Additional Things to Consider After Becoming a Landlord

The 11 steps above can guide you through the process of becoming a successful landlord. Yet once you become a landlord, there are other responsibilities you’ll need to handle. 

When and How to Increase Rents

Your rental property is an investment that will hopefully grow more valuable over time. For this reason, it’s crucial to continue monitoring your local rental market, even once a tenant has moved into your property. 

If rent prices in your area increase, you may be able to ask for a higher monthly payment as well (with ample legal notice). But if you do opt to raise the rent, be prepared. There’s a chance your current tenant might walk away from the property. According to Zillow, around 50% of renters move when their landlords raise the cost of rent. 

Tax Benefits Available to Landlords

Owning an investment property gives you the potential to generate additional monthly income and, hopefully, build more equity in your property over time. Yet there’s another possible upside you may enjoy as a landlord — tax benefits. 

Below are five of the best tax deductions you may be able to claim as a landlord. 

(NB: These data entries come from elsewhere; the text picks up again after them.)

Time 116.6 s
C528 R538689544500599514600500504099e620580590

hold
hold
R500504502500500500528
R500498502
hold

  1. Mortgage Interest: If you owe a mortgage on your investment property, you may be able to deduct the interest paid on the loan when you file your tax return.  
  2. Property Tax: You can generally deduct the state and local real estate taxes you pay on a rental property, per the IRS. However, you can only deduct up to $10,000 in property taxes ($5,000 if married filing separately). 
  3. Depreciation: The theory behind depreciation is that buildings lose value as they grow older. So, the IRS will let you write off that hypothetical reduction in value slowly — calculated as the property’s value divided over 27.5 years. 
  4. Insurance: Do you have liability or landlord insurance for your rental property? If so, you may be able to deduct the cost of your annual premiums from your tax return. 
  5. Repairs and Maintenance: When you spend money to maintain or repair your rental property, you can generally deduct those expenses from your taxes. 

Tax deductions and laws are complex and often difficult to navigate (especially in light of recent changes). An experienced CPA can help you to make sure you’re filing your tax returns correctly and discover any potential write-offs you may have missed. 

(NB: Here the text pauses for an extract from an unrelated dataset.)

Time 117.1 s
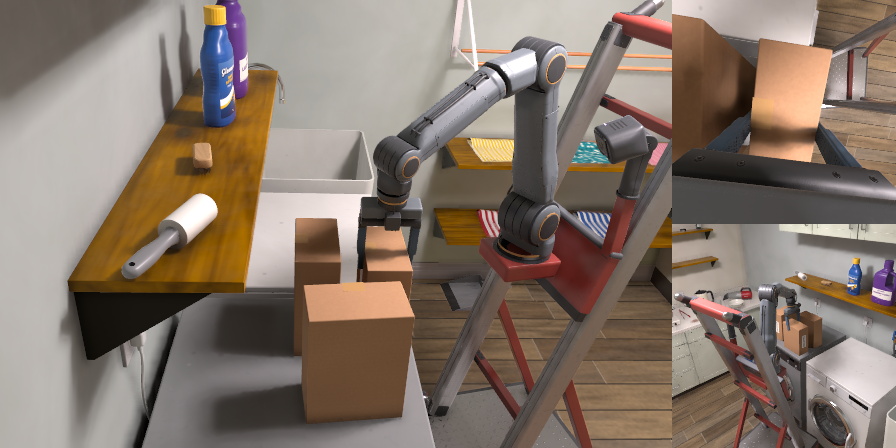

When and How to Evict Tenants

As a landlord, you hope to find trustworthy tenants who will take care of your property and pay their rent on time. Unfortunately, things aren’t guaranteed to work out this way. You might take on a tenant who breaks the terms of his or her lease. If this happens, you may be forced to start the eviction process. 

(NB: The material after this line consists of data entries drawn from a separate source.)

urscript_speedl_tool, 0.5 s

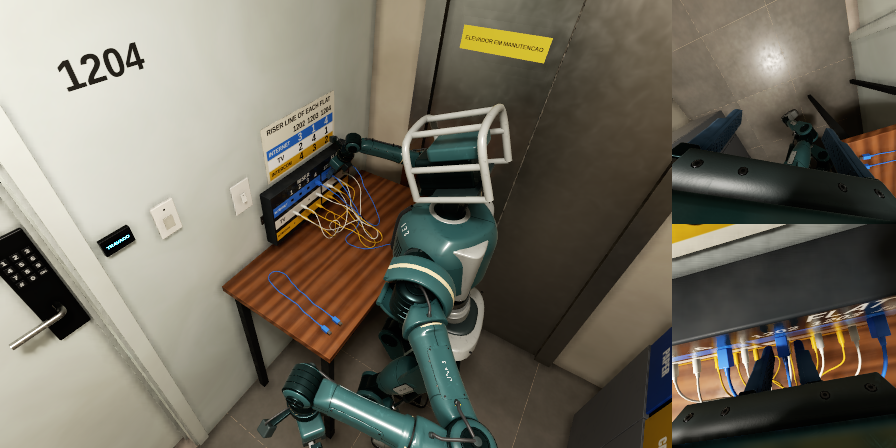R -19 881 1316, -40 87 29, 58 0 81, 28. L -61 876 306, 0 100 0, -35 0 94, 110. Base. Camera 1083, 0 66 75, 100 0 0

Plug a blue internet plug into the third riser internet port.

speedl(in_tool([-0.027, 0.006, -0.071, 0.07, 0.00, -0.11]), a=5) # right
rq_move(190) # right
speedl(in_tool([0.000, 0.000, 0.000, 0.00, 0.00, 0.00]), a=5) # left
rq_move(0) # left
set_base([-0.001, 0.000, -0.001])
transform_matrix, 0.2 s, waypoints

Final Word: Becoming a Landlord

Purchasing a rental property can often be a sound investment. If things go well, you may be able to diversify your investments, build a steady passive income source, and have an asset that increases in value over time. 

But it’s important to remember that investing in real estate involves risk, just like any other business or investment opportunity. When you take the time to educate yourself and prepare in advance, you’ll improve your odds of being a successful landlord. You might even grow to love the experience (and the extra income it provides) and decide to purchase more investment properties in the future. 

This article was originally written on November 5, 2019 and updated on March 19, 2020.